Tuesday, July 8, 2014

The Cloud

Opening the waiting room door I immediately know something is wrong. Usually bubbly Sarah looks blank and forlorn. Unsmiling, she rises deliberately from the chair and walks slowly to my office. 

Sighing she looks down at her hands. “I had a miscarriage,” she says quietly.

“Oh Sarah,” I say. “I’m so sorry. I know how much you and Philip were looking forward to having another child.”

She nods.

Silence envelops the room.

“Have you been able to cry about the loss of your baby?”

She shakes her head. “I can tell you’re concerned about me. Phil is too. I don’t know what’s wrong with me. It’s like a cloud has settled over me, like I don’t feel anything. I guess I’m depressed, but it’s so unlike me. I get anxious, or kind of crazed, but depression, this is new to me. I don’t like it. It’s hard for me to do anything. Even taking care of Josh feels like a chore and you know how much joy I usually get from him.”

 “Does being with Josh remind you of the child you won’t have?”

“No, I don’t think so. It’s not like we can’t have other children. We’re both young. We’ll try again.”

“But that rational thought isn’t helping you right now.”

“No, it’s not.”

“Maybe it’s that you’re afraid to feel the extent of your loss. Maybe it reminds you of other losses in your life. You have had a lot of losses.”  

“You mean my mother?”

I nod. “I’m sure that was the most difficult. You were only a child. It’s pretty scary to be without your mother.”

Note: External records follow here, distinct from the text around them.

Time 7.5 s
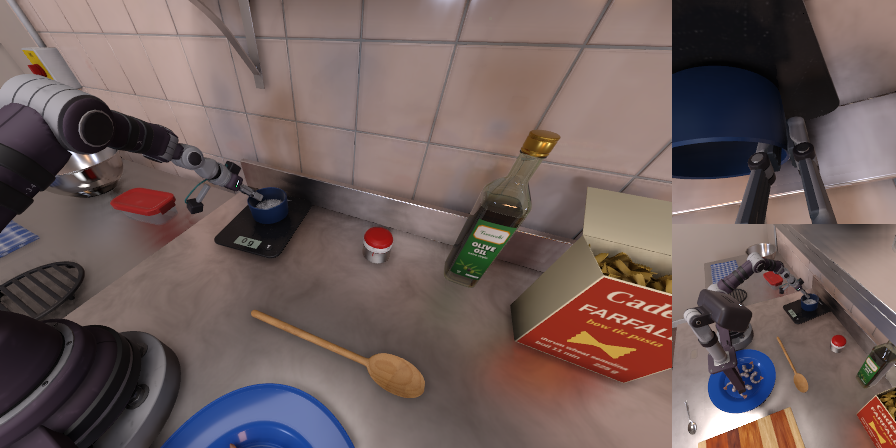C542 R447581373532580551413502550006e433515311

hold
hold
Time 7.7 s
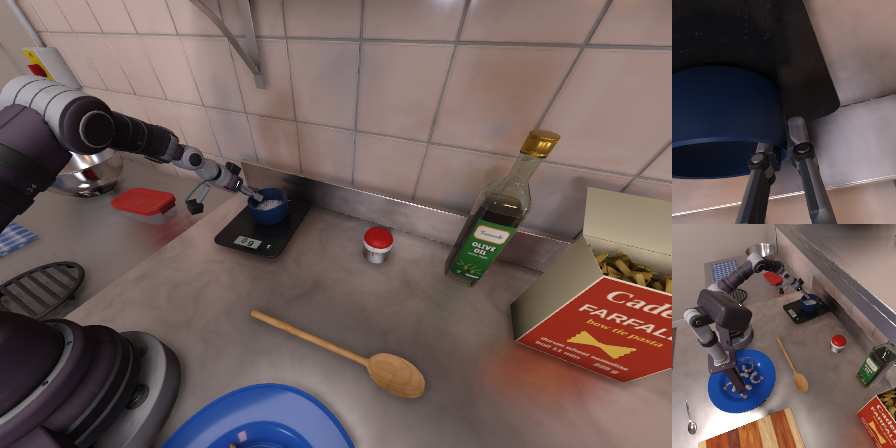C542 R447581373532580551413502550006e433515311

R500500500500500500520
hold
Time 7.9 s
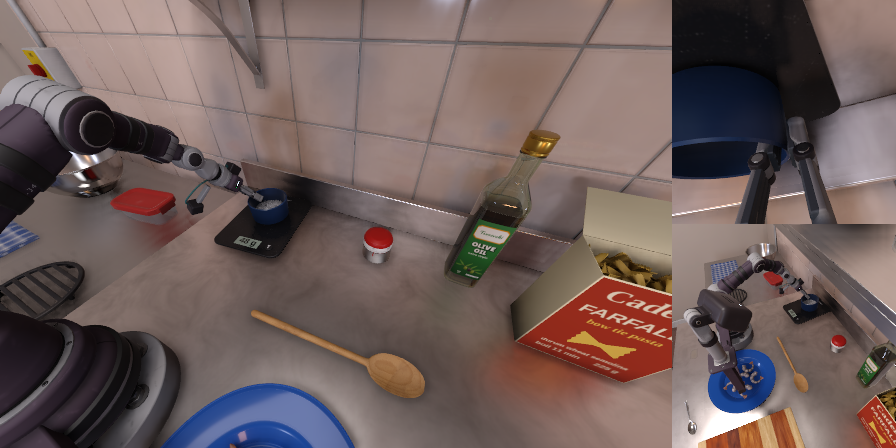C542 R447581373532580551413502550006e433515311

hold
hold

“Yeah, that’s true. But you said it exactly as I felt it. It was scary. And that’s usually what I feel about losses, scared and anxious, but not depressed.” 

“So what’s making this different, Sarah? What thoughts have come to mind for you.”

“Silly stuff.”

“Like?”

“It keeps going around and around in my head that it’s not fair. And I know that’s ridiculous. Life is never fair. It wasn’t fair that my mother died of ovarian cancer before she was thirty. It wasn’t fair that my father married some crazy woman and dragged me halfway across the country so that I lost everyone I knew. And it’s not fair that I lost this baby. Phil and I are great parents. Why couldn’t we have another child now, when we were so looking forward to it? But I know that’s ridiculous. Life isn’t fair, period.”          

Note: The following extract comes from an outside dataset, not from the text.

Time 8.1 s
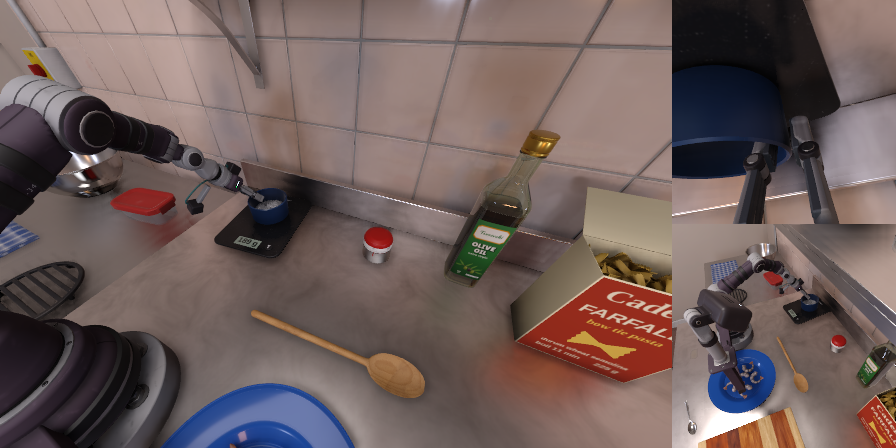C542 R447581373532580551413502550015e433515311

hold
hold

“Right now, Sarah, how do you feel about life being unfair?”

“Right now? Right now I guess I feel angry.”

“And you don’t remember feeling angry when your mother died or when your father remarried and took you away from everyone familiar? You certainly sounded angry when you mentioned your father and the “crazy woman” he married.”

“Yeah, I was pretty angry with them. I guess that’s why I did so much acting out as a teenager. But when my mother died, no, I don’t remember being angry, just sad and scared. Real sad.”

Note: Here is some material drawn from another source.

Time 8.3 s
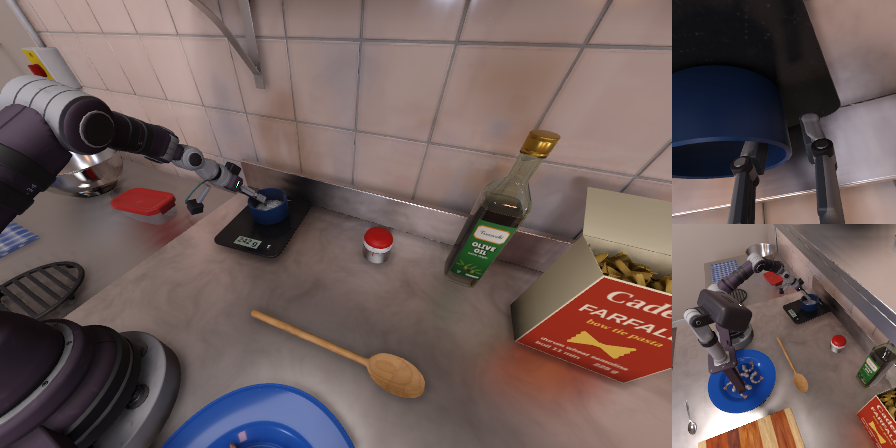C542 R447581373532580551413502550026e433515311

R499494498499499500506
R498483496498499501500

“So you’ve mentioned two things that might have kept you from being depressed as a child: being sad and acting out. Now you can’t cry over the loss of your baby and there’s not really anyone you can act out against.”

“Myself.”

Immediately on alert, I ask, “What do you mean?”

“I’m not going to do it, but I’ve had fantasies of cutting my stomach.”

Keeping myself calm I say, “So it’s like you’re blaming yourself for the miscarriage and want to get back at yourself.”

“I hadn’t thought of it that way but it makes sense.”

“Do you blame yourself for the miscarriage, Sarah?” 

“Not really, although I did wonder if I’d overdone my exercise, but the doctor said she was sure that had nothing to do with it.”  

“I wonder, Sarah, if it feels to you that someone has to be to blame, either you or some unfair force out there that made it happen. Just like with the death of your mother, I suspect it feels way too painful to deal with the reality that awful things do happen and that we’re left to deal with all the pain that remains. You know it rationally. You can say life is unfair. But I wonder if on an emotional level there’s still that helpless, powerless little girl who’s railing against the unfairness of it all.”

Tears fall gently down Sarah’s cheek.

“I’m glad you’re able to cry, Sarah. Hopefully that will be the first step to getting you out from under the cloud.” 

2 comments:

kitty literate said...

Despite all that's been written, said, and (over)prescribed about and for depression, Freud had the best definition: anger turned inward. Those who live with chronic severe depression know that although there is definitely a biochemical component to the disease, which, if not the origin, is certainly a major player in its self-perpetuation. But the triad you describe here, Linda--early loss, insecure attachment, and self-blame--kindles the fires of genetic predisposition to this soul-destroying malady. A few episodes of depression may be likened to clouds, but chronic, unremitting depression-- the outward manifestation of rage turned against the self--is a blazing hell.

Linda Sherby PH.D., ABPP said...

I totally agree with you. Sarah was a woman who was not prone to depression. Her miscarriage was one loss too many, one additional catastrophe she could not control. For her, a cloud descended. But those who suffer from "chronic, unremitting depression - the outward manifestation of rage turned against the self" are definitely in a "blazing hell."